Imho our containers should not care about communications. Containers should execute a program on some input data and should create some output data. I see Docker containers more or less like a big-static binary. All the communications should be handled by specialised systems like Galaxy or Taverna - here files are passed through the different components.
I agree with @bgruening on how communication is "secondary" (actually, "so cumbersome that we're better stay out of it for a while") but there might be "good practices" that could be implemented. For single executable programs, as leprevost said, the executable could be called automatic in the entry point but in other cases this is not necessary.
on the other hand, a list of "good practice" would be: never run as root, create user biodocker with uid 1001 (so that different containers can read/write files) always set workdir to /data always add the program to the path (no need to full path) if single executable, set CMD to --help in the base system (FROM), always lock the version (e.g.: ubuntu:12) to avoid incompatibility in the future never compile code in the shipped version (bloats the image)
and follow the best practices outlined by docker: https://docs.docker.com/articles/dockerfile_best-practices/
@sauloal can you create an initial PR for best-practices? So we can start a discussion on this. Thanks a lot for driving this forward!
@Leprevost @ypriverol , could you please assign this issue to me?
@bgruening , as I've told @Leprevost , I'm writing the last section of my PhD thesis to be delivered in a month so please forgive me if it takes me a while to start this assignment.
@sauloal nice I'm trying to submit my thesis next week :)
@sauloal ok for me
@Leprevost can you provide me with access to this repo or assign @sauloal to it?
sorry about that, i didn't realized that the repositories where restricted, now all the collaborators have access to all content here.
On Fri, Aug 21, 2015 at 3:44 AM Björn Grüning notifications@github.com wrote:
@Leprevost https://github.com/Leprevost can you provide me with access to this repo or assign @sauloal https://github.com/sauloal to it?
— Reply to this email directly or view it on GitHub https://github.com/BioDocker/biodocker/issues/8#issuecomment-133317008.
I've been thinking. If entrypoints can only be used for single executables, for consistency sake wouldn't be better to not have entrypoint and let the user call the program? as the program will be in the path, they just need to read the manual of the program (which they should know anyhow if they're planning on running it), we will add no complexity whatsoever.
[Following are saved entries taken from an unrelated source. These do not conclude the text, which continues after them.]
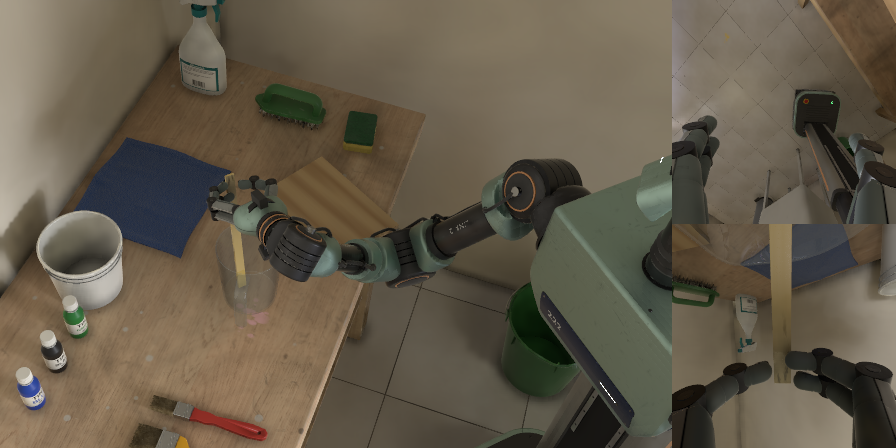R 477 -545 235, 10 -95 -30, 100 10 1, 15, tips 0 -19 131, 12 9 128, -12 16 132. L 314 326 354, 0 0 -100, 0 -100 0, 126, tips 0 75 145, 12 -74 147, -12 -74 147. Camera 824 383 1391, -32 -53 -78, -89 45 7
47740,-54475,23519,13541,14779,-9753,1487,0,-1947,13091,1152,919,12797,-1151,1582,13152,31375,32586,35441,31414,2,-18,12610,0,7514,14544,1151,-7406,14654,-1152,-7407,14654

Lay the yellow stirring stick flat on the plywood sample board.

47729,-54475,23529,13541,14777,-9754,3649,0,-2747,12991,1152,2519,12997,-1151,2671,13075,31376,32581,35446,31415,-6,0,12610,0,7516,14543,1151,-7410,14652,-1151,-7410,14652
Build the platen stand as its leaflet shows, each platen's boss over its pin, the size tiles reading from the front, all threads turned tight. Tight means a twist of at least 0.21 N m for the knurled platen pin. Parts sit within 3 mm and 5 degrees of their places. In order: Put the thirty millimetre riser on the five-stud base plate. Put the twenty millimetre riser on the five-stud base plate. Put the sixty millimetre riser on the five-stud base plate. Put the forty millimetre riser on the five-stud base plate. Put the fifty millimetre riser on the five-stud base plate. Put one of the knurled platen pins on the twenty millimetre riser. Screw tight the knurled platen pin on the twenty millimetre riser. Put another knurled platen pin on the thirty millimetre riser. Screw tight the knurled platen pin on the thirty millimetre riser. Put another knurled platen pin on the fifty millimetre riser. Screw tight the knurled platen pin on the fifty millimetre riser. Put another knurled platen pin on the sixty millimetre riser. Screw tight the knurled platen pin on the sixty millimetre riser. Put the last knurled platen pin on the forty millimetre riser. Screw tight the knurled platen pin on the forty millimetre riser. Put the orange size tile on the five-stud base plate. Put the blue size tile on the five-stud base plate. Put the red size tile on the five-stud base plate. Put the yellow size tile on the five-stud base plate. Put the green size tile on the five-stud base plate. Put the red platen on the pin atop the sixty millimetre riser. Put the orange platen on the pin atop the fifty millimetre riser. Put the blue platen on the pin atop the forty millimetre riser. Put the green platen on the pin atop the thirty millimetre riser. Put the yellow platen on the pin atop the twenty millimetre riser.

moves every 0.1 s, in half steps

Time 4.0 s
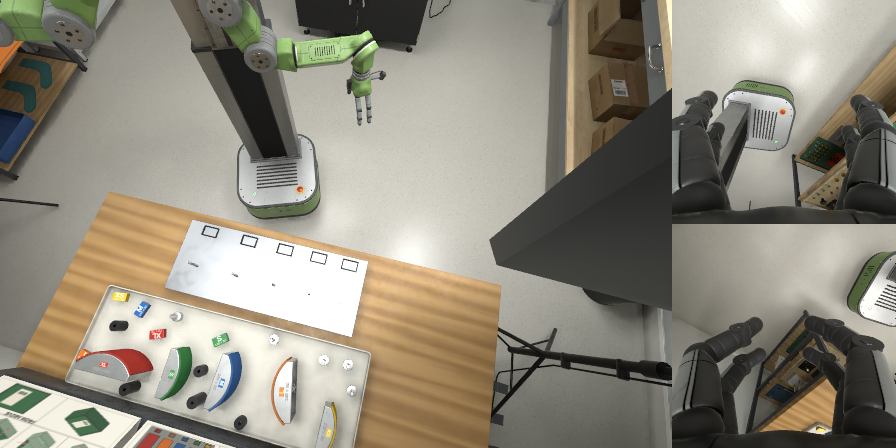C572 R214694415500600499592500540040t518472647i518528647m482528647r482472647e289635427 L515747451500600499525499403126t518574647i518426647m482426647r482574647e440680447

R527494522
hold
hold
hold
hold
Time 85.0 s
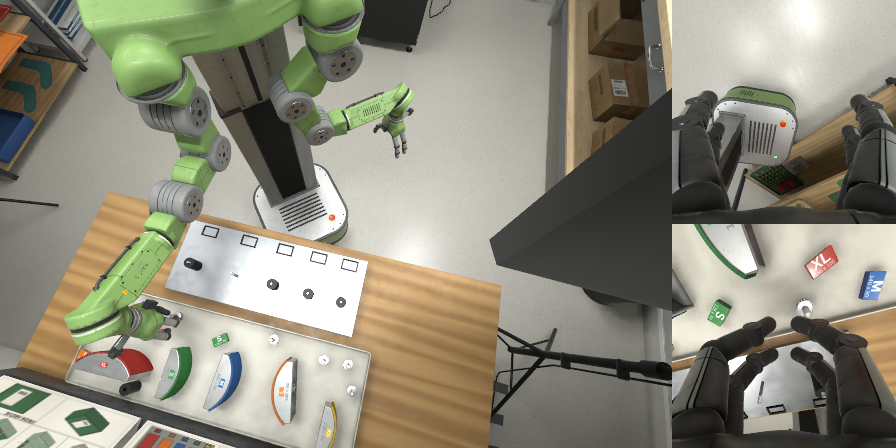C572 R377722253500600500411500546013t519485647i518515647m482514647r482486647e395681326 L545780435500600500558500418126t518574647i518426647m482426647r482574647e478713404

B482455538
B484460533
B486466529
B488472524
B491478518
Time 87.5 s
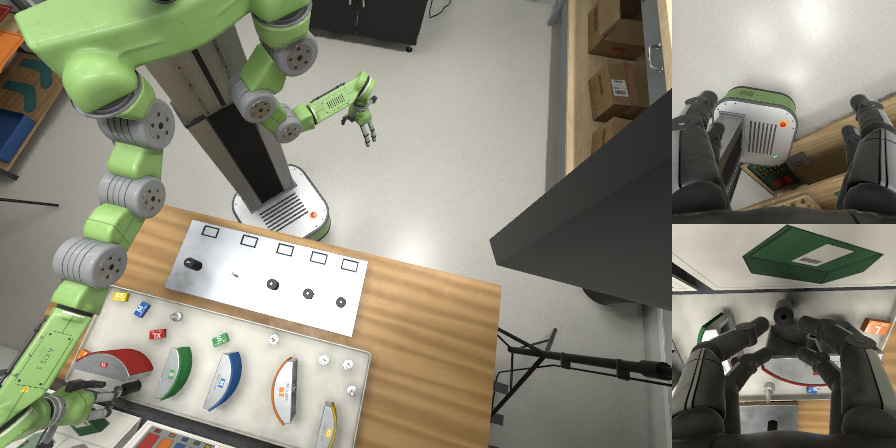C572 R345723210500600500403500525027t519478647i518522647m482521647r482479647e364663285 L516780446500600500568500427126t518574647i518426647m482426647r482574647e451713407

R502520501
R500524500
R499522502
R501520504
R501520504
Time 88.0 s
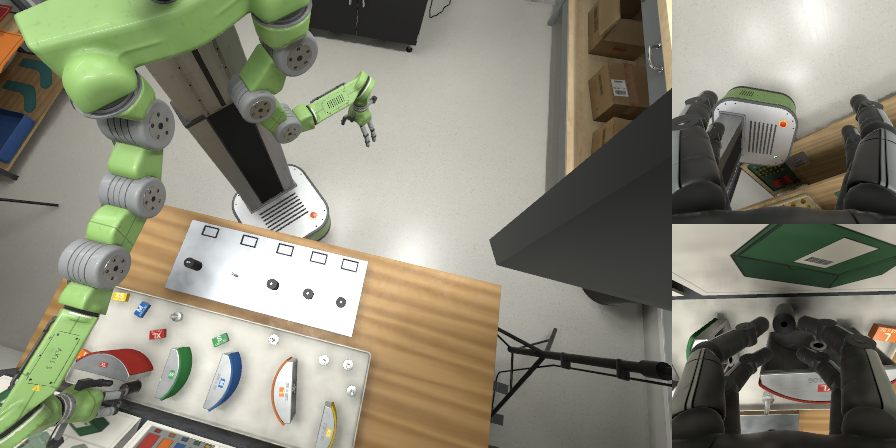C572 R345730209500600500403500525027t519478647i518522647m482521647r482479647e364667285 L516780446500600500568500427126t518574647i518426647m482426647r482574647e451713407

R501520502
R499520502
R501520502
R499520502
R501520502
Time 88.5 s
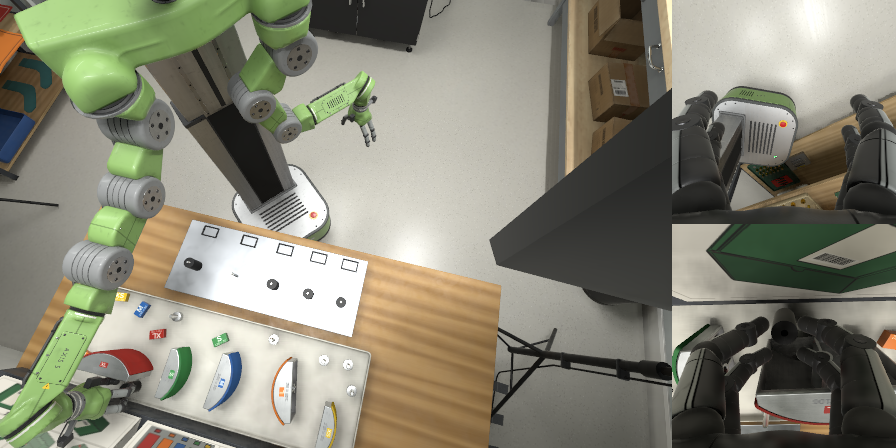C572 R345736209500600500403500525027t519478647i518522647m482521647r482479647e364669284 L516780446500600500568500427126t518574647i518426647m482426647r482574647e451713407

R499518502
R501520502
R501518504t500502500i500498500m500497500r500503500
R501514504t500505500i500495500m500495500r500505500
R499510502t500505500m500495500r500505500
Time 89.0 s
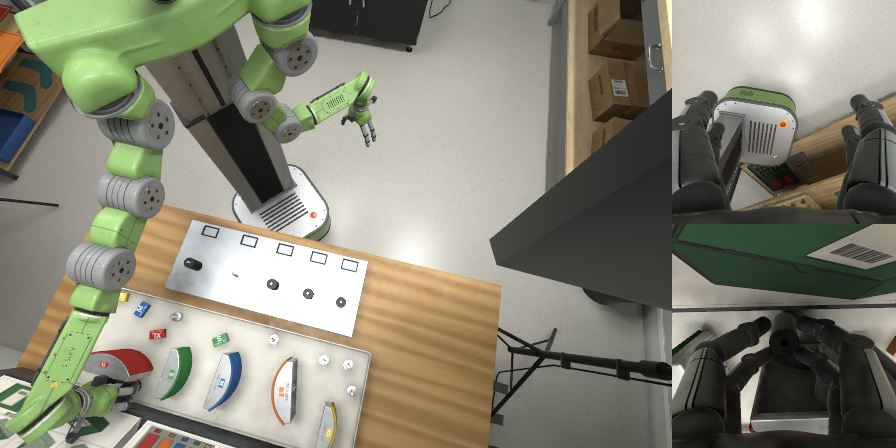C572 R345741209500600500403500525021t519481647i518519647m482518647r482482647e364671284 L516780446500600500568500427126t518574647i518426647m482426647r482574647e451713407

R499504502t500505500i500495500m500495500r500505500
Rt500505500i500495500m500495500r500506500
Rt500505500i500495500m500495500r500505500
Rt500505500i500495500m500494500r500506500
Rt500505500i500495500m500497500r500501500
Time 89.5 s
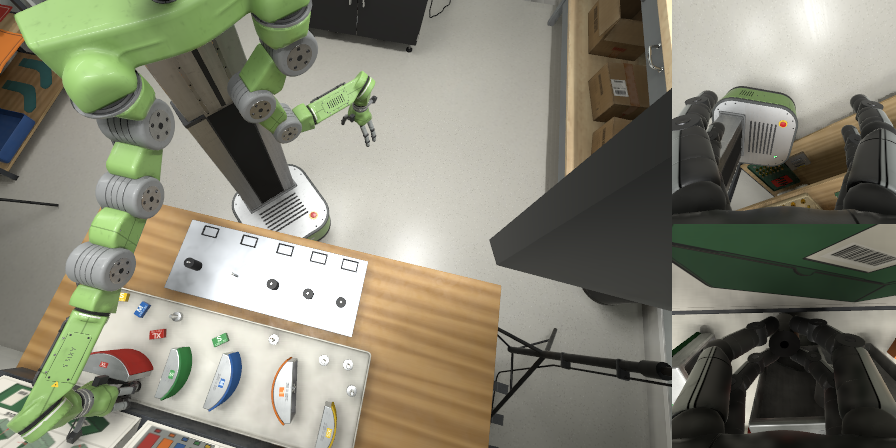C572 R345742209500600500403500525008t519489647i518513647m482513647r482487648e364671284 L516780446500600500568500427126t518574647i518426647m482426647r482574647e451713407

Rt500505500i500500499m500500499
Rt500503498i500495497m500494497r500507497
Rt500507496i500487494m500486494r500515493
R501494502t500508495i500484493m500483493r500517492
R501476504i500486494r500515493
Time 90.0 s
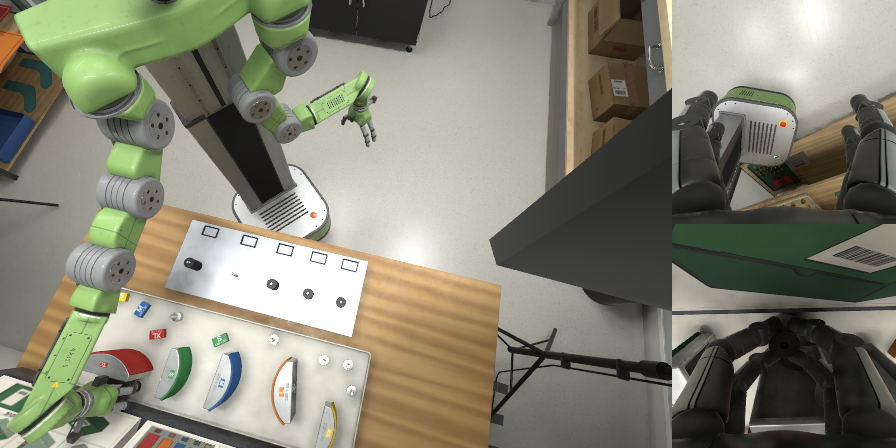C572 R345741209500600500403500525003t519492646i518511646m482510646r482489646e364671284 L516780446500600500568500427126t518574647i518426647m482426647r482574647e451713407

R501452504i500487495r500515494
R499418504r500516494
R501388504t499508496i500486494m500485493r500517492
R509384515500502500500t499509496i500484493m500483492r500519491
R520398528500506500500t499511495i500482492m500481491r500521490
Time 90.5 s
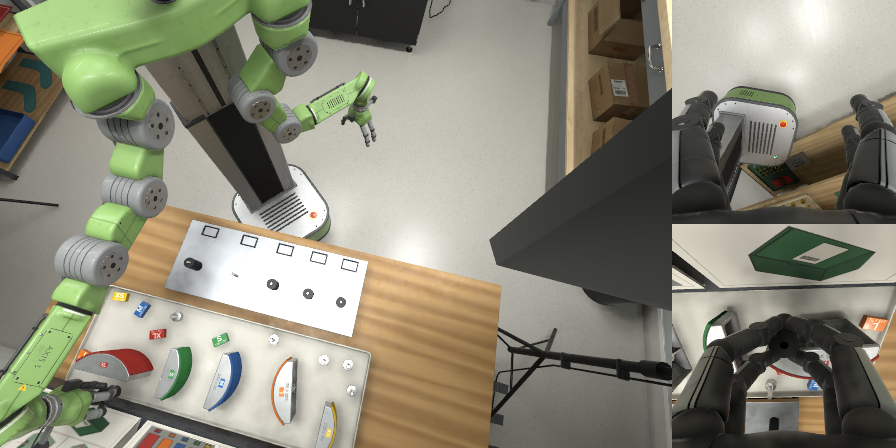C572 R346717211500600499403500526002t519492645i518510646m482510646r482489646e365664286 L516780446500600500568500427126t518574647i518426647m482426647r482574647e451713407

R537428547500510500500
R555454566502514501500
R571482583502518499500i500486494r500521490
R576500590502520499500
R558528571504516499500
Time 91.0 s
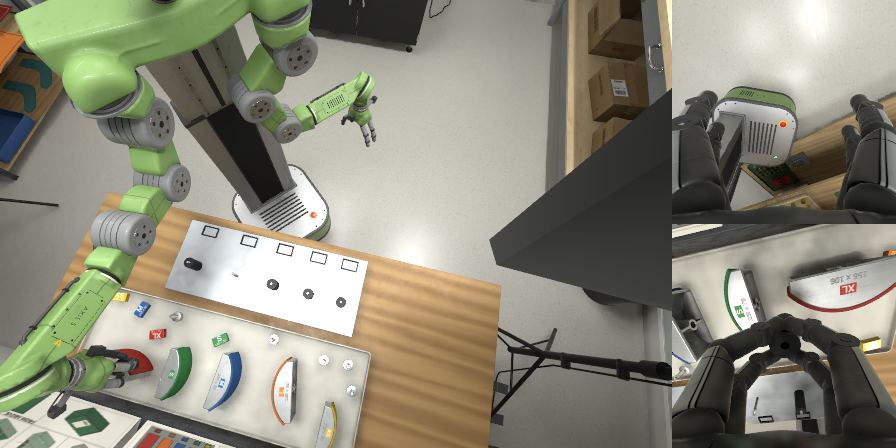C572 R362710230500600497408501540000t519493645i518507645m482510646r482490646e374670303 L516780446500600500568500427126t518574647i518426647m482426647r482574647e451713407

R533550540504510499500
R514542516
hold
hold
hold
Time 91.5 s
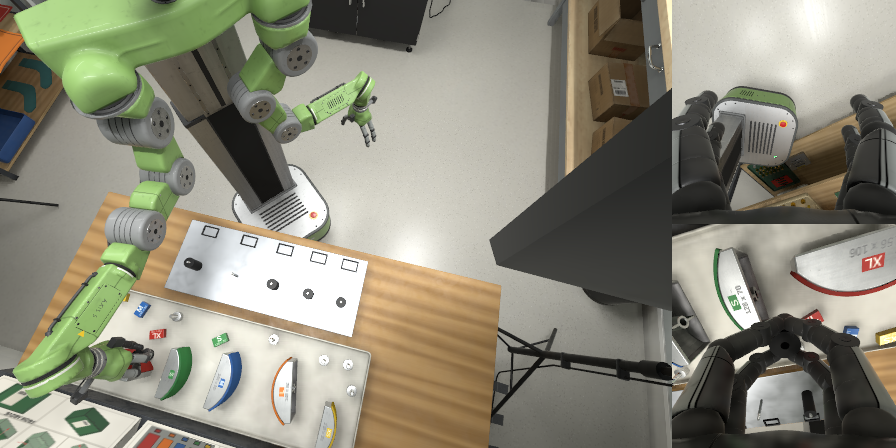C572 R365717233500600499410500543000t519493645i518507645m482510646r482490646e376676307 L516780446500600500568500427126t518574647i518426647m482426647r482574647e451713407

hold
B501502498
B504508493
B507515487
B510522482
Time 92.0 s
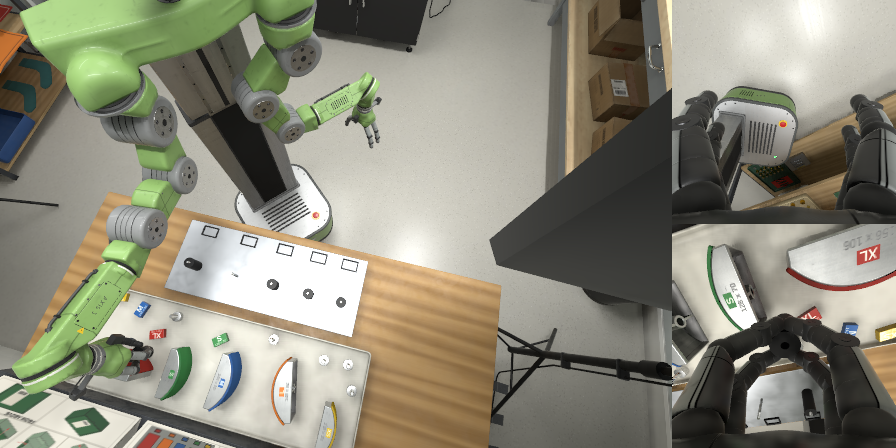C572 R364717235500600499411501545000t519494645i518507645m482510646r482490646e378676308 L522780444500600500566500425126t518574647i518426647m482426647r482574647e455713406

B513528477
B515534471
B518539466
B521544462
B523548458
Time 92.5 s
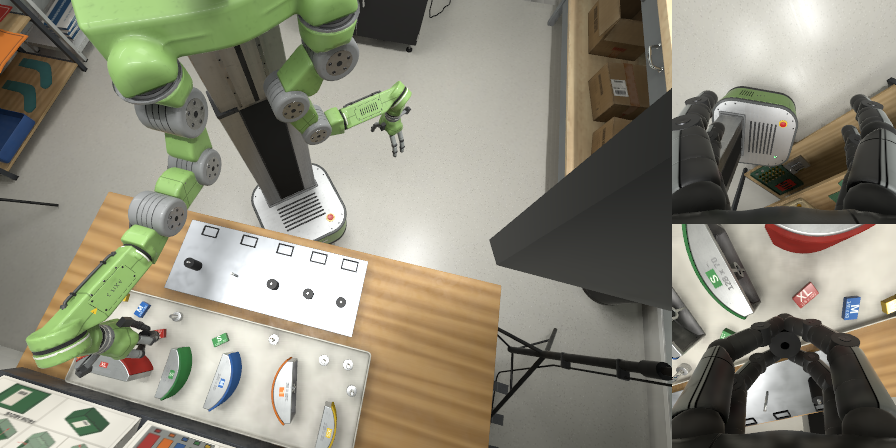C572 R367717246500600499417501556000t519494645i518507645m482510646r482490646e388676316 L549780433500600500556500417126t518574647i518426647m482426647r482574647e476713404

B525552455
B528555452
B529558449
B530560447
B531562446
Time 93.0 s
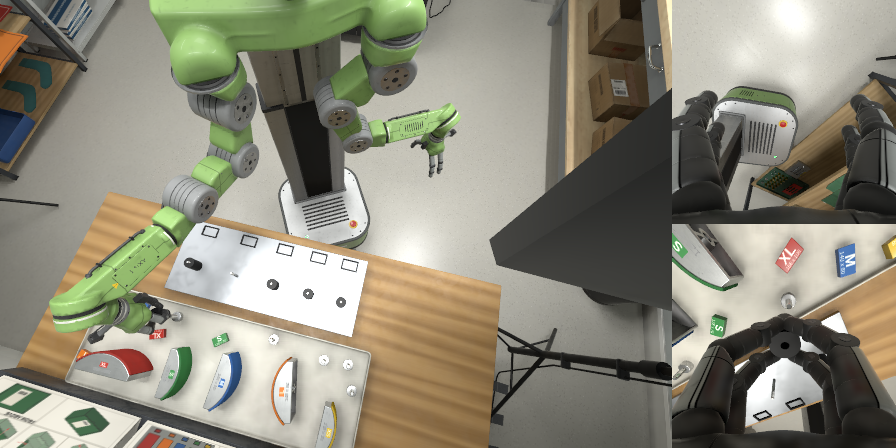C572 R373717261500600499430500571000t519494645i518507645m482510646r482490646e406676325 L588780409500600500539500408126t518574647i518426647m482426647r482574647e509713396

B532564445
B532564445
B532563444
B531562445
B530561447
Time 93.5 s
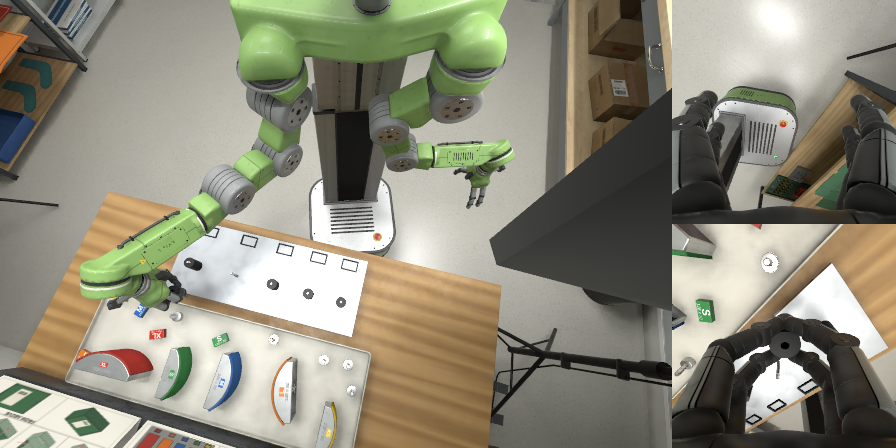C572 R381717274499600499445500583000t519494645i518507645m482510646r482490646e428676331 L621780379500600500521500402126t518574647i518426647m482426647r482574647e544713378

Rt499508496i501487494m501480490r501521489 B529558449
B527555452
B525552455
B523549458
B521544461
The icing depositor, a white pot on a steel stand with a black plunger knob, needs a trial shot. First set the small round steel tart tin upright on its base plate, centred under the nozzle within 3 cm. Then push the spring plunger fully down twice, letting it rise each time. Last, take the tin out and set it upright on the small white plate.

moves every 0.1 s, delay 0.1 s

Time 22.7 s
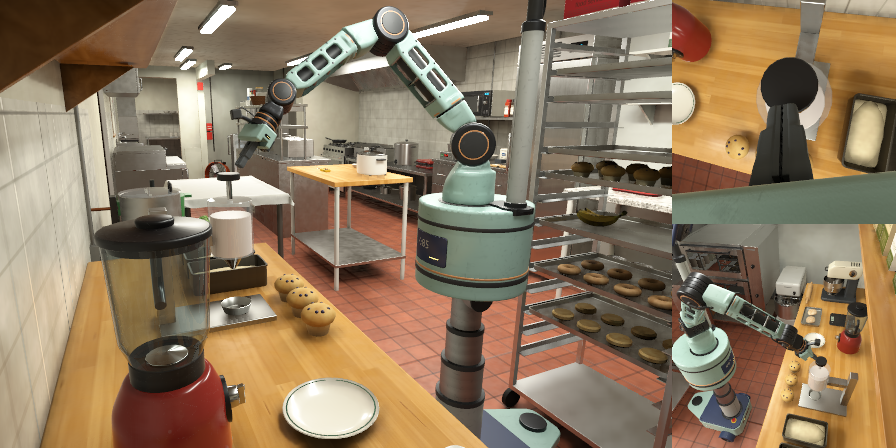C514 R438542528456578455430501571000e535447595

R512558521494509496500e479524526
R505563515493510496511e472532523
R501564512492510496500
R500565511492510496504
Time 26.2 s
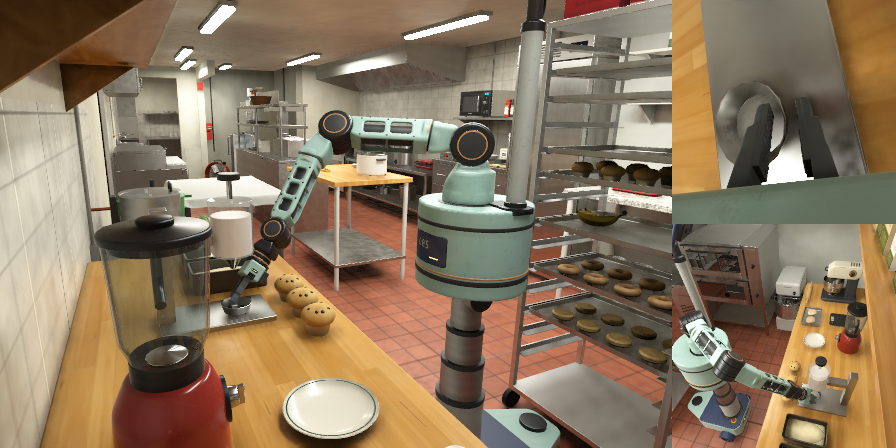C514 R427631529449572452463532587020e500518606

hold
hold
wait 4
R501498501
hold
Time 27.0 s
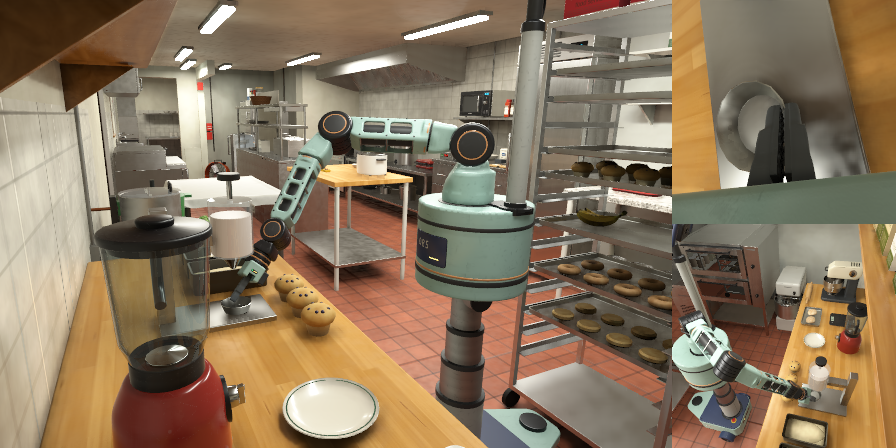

I also think that a "universal caller" would add unnecessary complexity. If I have a script that call PROGRAM, now I only have to change to call biodocker PROGRAM PROGRAM1. if I have to call the PROGRAM2 i run biodocker PROGRAM PROGRAM2. this way there are repetition but less complexity and change in existing pipelines. Also, it is consistent between programs having 1 or more executables inside.
One possiblity would be o always add an help command with the possible parameters to the container so that it is not needed to check the dockerfile. e.g.: biodocker PROGRAM help manual: http://abc.com biodocker PROGRAM PROGRAM1 biodocker PROGRAM PROGRAM2
/cc @BioDocker/contributors
@sauloal exactly. Imho it would be nice to use a container like a binary.
Usually samtools sort foo.bam
and now docker run biodocker/samtools:dev sort foo.bam
.
But I guess it would be also nice to have something like docker run biodocker/samtools:dev --help
or docker run biodocker/samtools:dev --version
available.
What do you think?
@bgruening . for a single executable would be great. but to programs with multiple executables either we create multiple docker files or we have to create one model for single executable and one model for multiple executables. this creates complexity. every time you have to guess. I think that, for the sake of consistency, it is better to always call it twice and always have to call it that sometimes having to specify the program and sometimes not.
so samtools sort foo.bam
becomes docker run biodocker/samtools:dev samtools sort foo.bam
it is repetitive but you can drop the docker run biodocker/samtools:dev
behind your existing code without any more changes.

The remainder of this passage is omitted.